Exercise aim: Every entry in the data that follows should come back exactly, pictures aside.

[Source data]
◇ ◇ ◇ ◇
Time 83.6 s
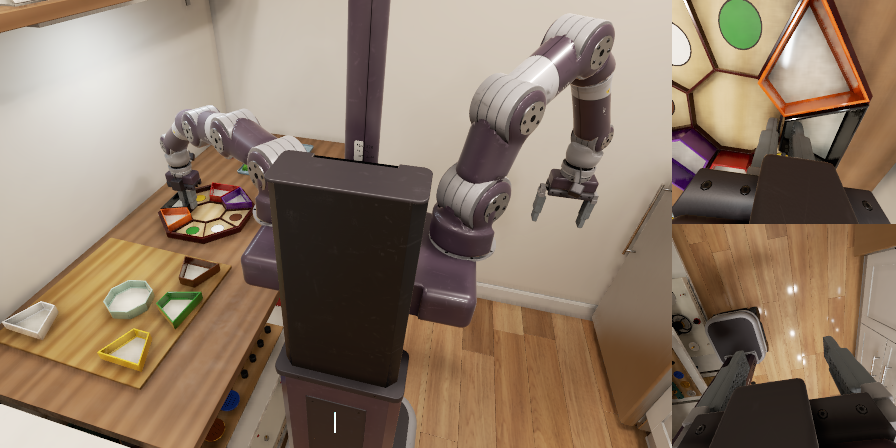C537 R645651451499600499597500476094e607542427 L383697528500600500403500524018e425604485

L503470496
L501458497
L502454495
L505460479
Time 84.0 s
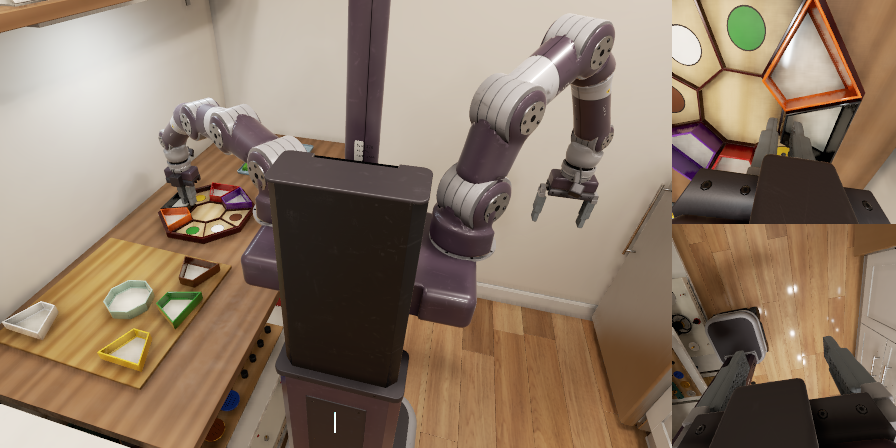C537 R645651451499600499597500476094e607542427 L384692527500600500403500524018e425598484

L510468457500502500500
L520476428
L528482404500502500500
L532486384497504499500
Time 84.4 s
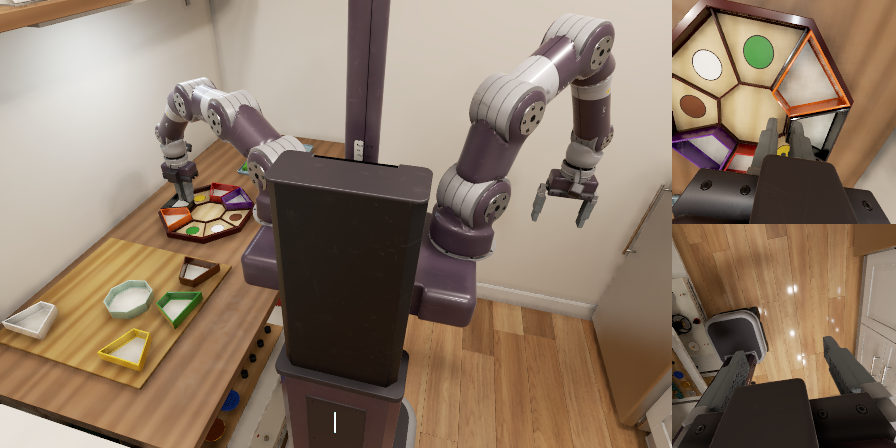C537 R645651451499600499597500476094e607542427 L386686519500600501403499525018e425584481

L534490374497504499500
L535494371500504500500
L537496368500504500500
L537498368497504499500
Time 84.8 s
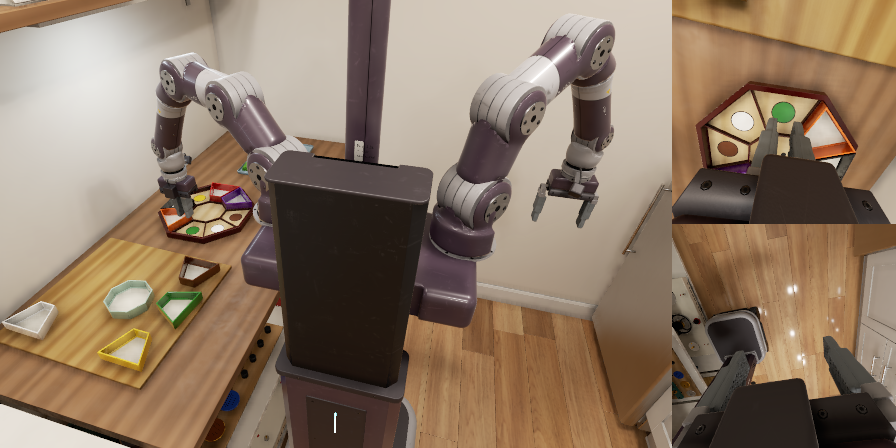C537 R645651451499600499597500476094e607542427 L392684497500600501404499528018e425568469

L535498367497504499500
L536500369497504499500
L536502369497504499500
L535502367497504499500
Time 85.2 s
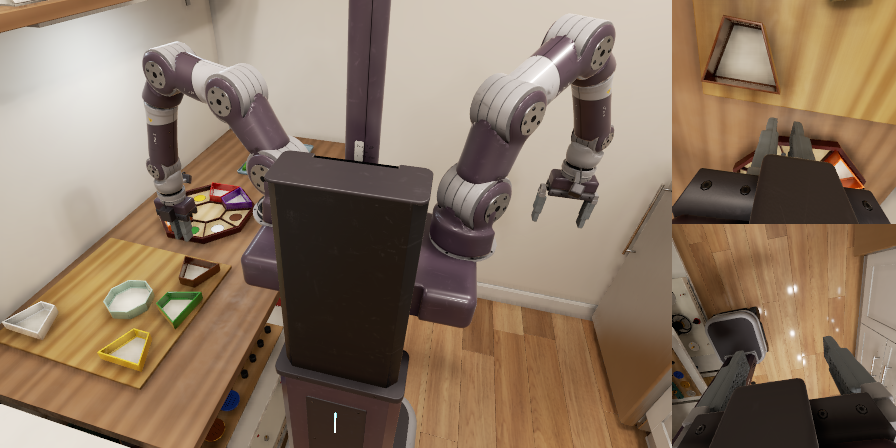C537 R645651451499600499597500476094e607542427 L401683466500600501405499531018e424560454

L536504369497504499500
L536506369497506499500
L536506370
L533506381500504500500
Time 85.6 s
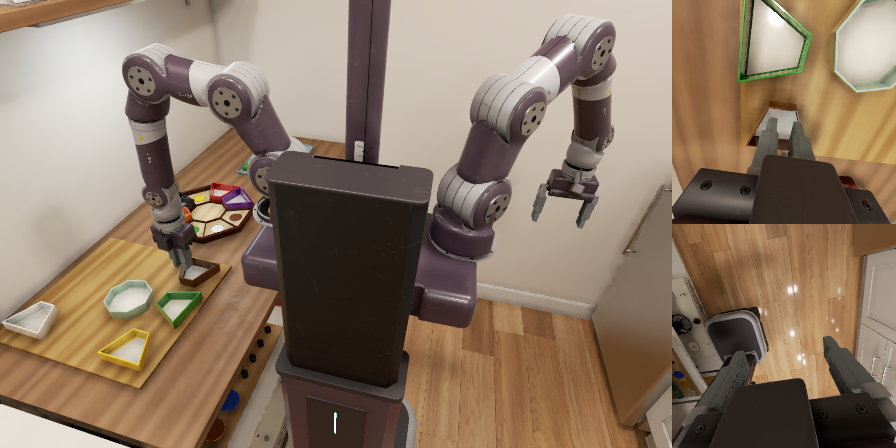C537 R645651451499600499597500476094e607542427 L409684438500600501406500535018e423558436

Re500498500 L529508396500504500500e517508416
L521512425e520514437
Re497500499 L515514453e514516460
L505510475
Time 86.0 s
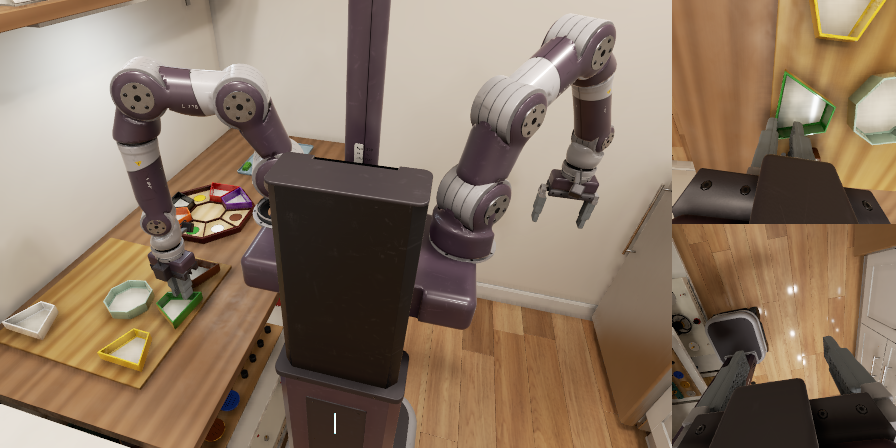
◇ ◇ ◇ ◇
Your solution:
Time 83.6 s
C537 R645651451499600499597500476094e607542427 L383697528500600500403500524018e425604485

L503470496
L501458497
L502454495
L505460479
Time 84.0 s
C537 R645651451499600499597500476094e607542427 L384692527500600500403500524018e425598484

L510468457500502500500
L520476428
L528482404500502500500
L532486384497504499500
Time 84.4 s
C537 R645651451499600499597500476094e607542427 L386686519500600501403499525018e425584481

L534490374497504499500
L535494371500504500500
L537496368500504500500
L537498368497504499500
Time 84.8 s
C537 R645651451499600499597500476094e607542427 L392684497500600501404499528018e425568469

L535498367497504499500
L536500369497504499500
L536502369497504499500
L535502367497504499500
Time 85.2 s
C537 R645651451499600499597500476094e607542427 L401683466500600501405499531018e424560454

L536504369497504499500
L536506369497506499500
L536506370
L533506381500504500500
Time 85.6 s
C537 R645651451499600499597500476094e607542427 L409684438500600501406500535018e423558436

Re500498500 L529508396500504500500e517508416
L521512425e520514437
Re497500499 L515514453e514516460
L505510475
Time 86.0 s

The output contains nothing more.